Genotypic testing can be useful in devising salvage therapy regimens, as it helps physicians rule out drugs that will not be beneficial to treatment-experienced patients. At the 6th Conference on Retroviruses and Opportunistic Infections (February, 1999, in Chicago, Illinois), J.D. Baxter and colleagues presented data showing that after 8 weeks of salvage therapy, 50% of individuals whose physicians used genotypic test results when determining a salvage regimen had an undetectable viral load. Only 23% of individuals whose physicians did not have access to genotypic testing had an undetectable viral load.

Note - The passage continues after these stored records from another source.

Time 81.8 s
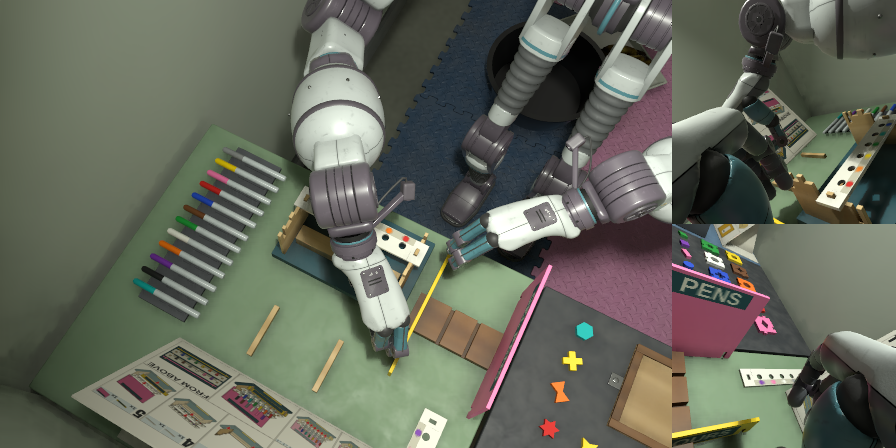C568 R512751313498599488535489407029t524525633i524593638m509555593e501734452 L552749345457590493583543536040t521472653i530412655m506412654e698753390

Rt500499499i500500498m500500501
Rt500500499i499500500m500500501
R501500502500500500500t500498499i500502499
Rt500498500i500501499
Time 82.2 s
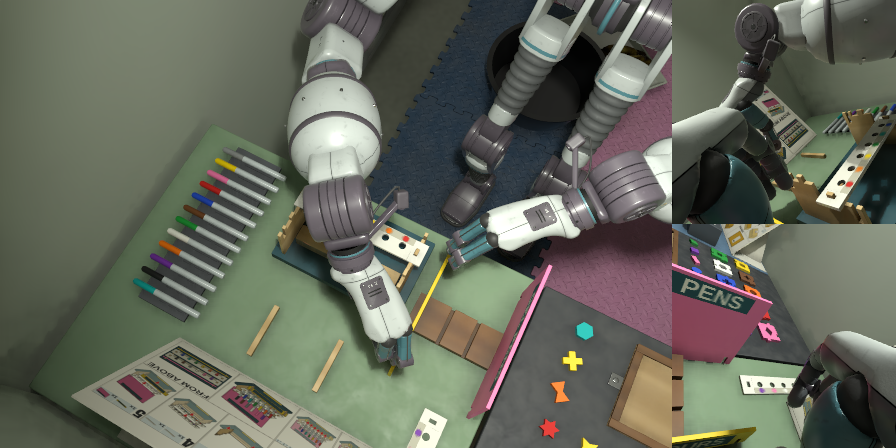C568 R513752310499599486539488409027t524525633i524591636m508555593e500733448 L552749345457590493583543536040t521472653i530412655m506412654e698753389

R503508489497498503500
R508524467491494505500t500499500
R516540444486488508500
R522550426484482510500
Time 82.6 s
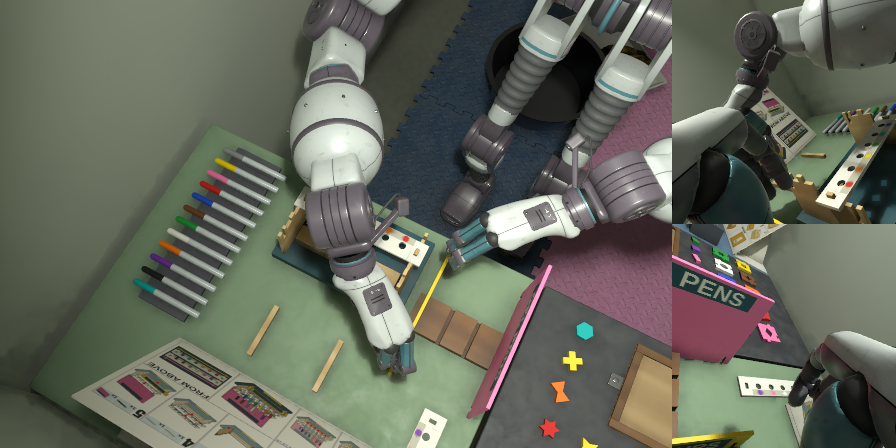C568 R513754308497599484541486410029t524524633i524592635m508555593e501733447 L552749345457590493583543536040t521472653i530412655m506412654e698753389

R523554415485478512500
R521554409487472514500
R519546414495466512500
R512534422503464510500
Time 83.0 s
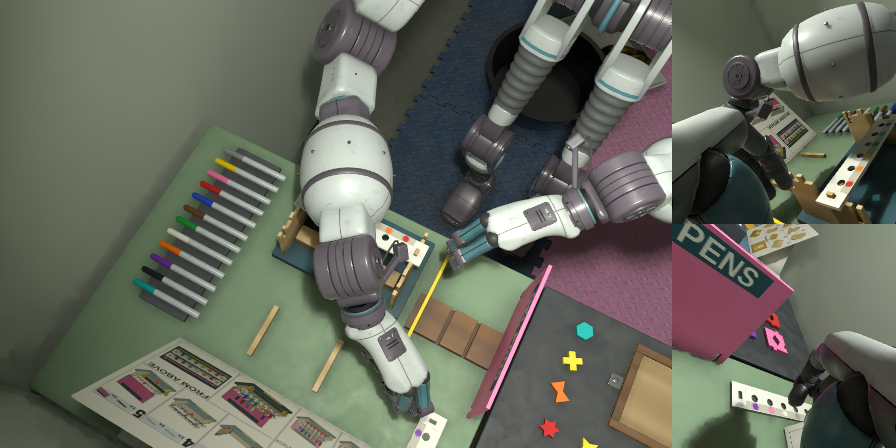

Results from another study, presented at the 4th International Congress on Drug Therapy in HIV Infection (November, 1998 in Glasgow, Scotland), showed that people who made treatment changes based on the results of genotypic testing were almost twice as likely to have undetectable viral loads than people who made treatment changes based on viral load only (30% vs. 17%, respectively). According to the team of researchers conducting the study, the results suggest that drug resistance testing was of significant help in determining which drugs should be used in a salvage regimen to yield more effective results. The results are from a relatively small, short-term study; more information is needed from additional clinical trials.

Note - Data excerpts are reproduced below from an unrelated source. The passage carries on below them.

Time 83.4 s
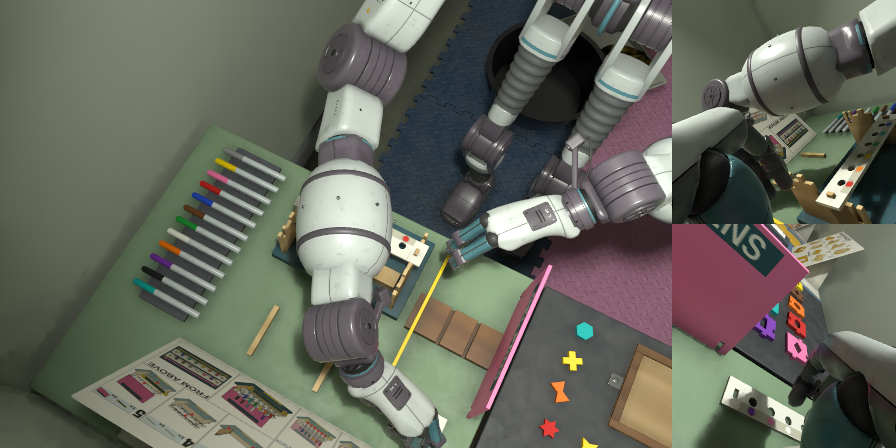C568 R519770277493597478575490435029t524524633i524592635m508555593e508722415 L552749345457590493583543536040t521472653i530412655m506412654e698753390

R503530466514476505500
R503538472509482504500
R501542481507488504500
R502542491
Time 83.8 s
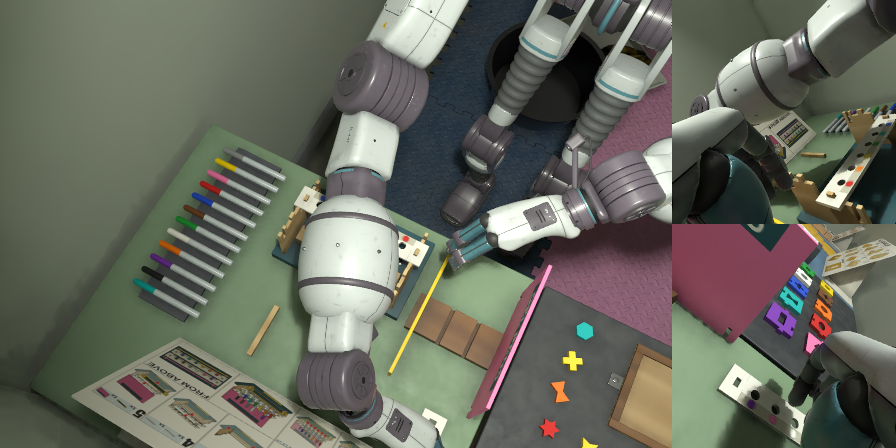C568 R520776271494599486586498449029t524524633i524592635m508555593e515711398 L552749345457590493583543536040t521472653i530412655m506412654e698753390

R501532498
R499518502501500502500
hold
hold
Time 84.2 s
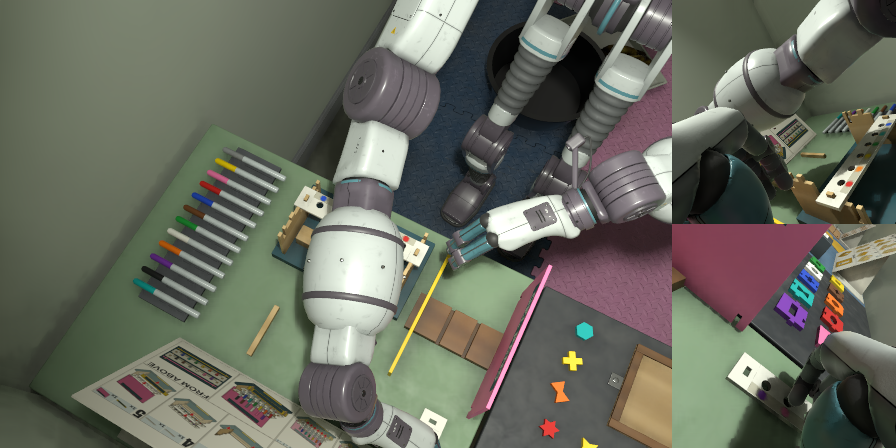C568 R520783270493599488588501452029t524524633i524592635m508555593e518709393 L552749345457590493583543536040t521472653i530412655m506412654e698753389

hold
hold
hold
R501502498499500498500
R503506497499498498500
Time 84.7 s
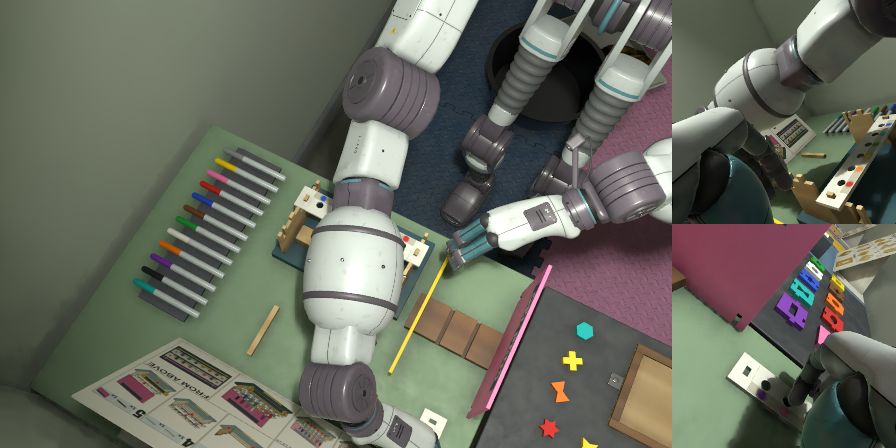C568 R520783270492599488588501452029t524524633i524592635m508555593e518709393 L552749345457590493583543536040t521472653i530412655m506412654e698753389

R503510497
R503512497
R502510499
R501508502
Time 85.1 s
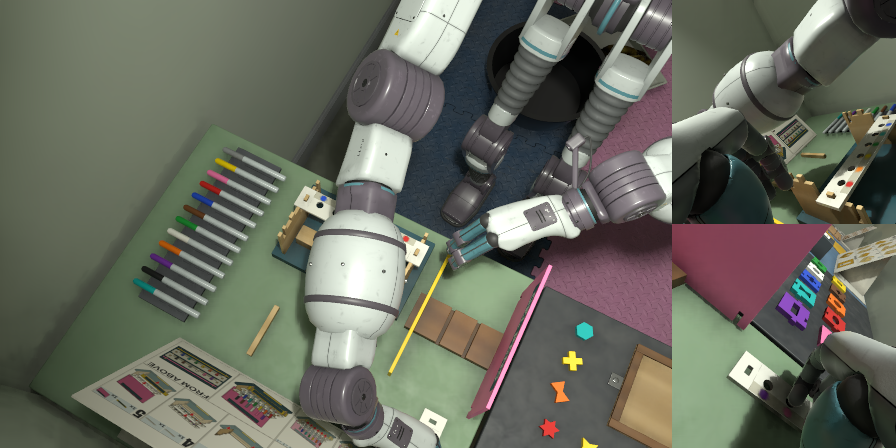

Another important use of resistance testing is in devising initial treatment regimens. There are individuals who are initially infected with treatment-resistant strains of HIV. If resistance testing is performed, medications to which the individual is already resistant can be eliminated from his or her initial treatment regimen.

Q&A

Q: Is there any beneficial resistance?

A: There is some evidence that resistance to 3TC may be beneficial, as it can result in fewer new mutations to the virus. For an unknown reason, resistance to 3TC seems to result in a more "faithful" virus, i.e., a virus that copies itself with fewer mistakes. The field of viral resistance is constantly changing, and observations such as this one are not backed by concrete explanations.

Q: Are there any independent benefits of protease inhibitors?

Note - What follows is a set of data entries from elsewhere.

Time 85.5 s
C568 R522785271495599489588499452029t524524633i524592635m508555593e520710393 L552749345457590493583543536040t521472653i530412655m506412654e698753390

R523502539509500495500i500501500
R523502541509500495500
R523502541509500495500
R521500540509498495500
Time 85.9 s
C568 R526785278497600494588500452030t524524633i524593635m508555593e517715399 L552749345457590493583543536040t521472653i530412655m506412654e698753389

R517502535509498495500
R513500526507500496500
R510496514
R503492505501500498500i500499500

A: In people whose viral loads rebound, resistance to protease inhibitors may not always be the cause of the rebound. The predominant strain of virus may not exhibit mutations associated with protease inhibitor resistance, and sometimes it may be best to continue the current protease inhibitor and switch other drugs.

Q: Can genotypic/phenotypic tests be run on frozen blood samples?

A: Yes, as long as they are stored properly, it should be possible.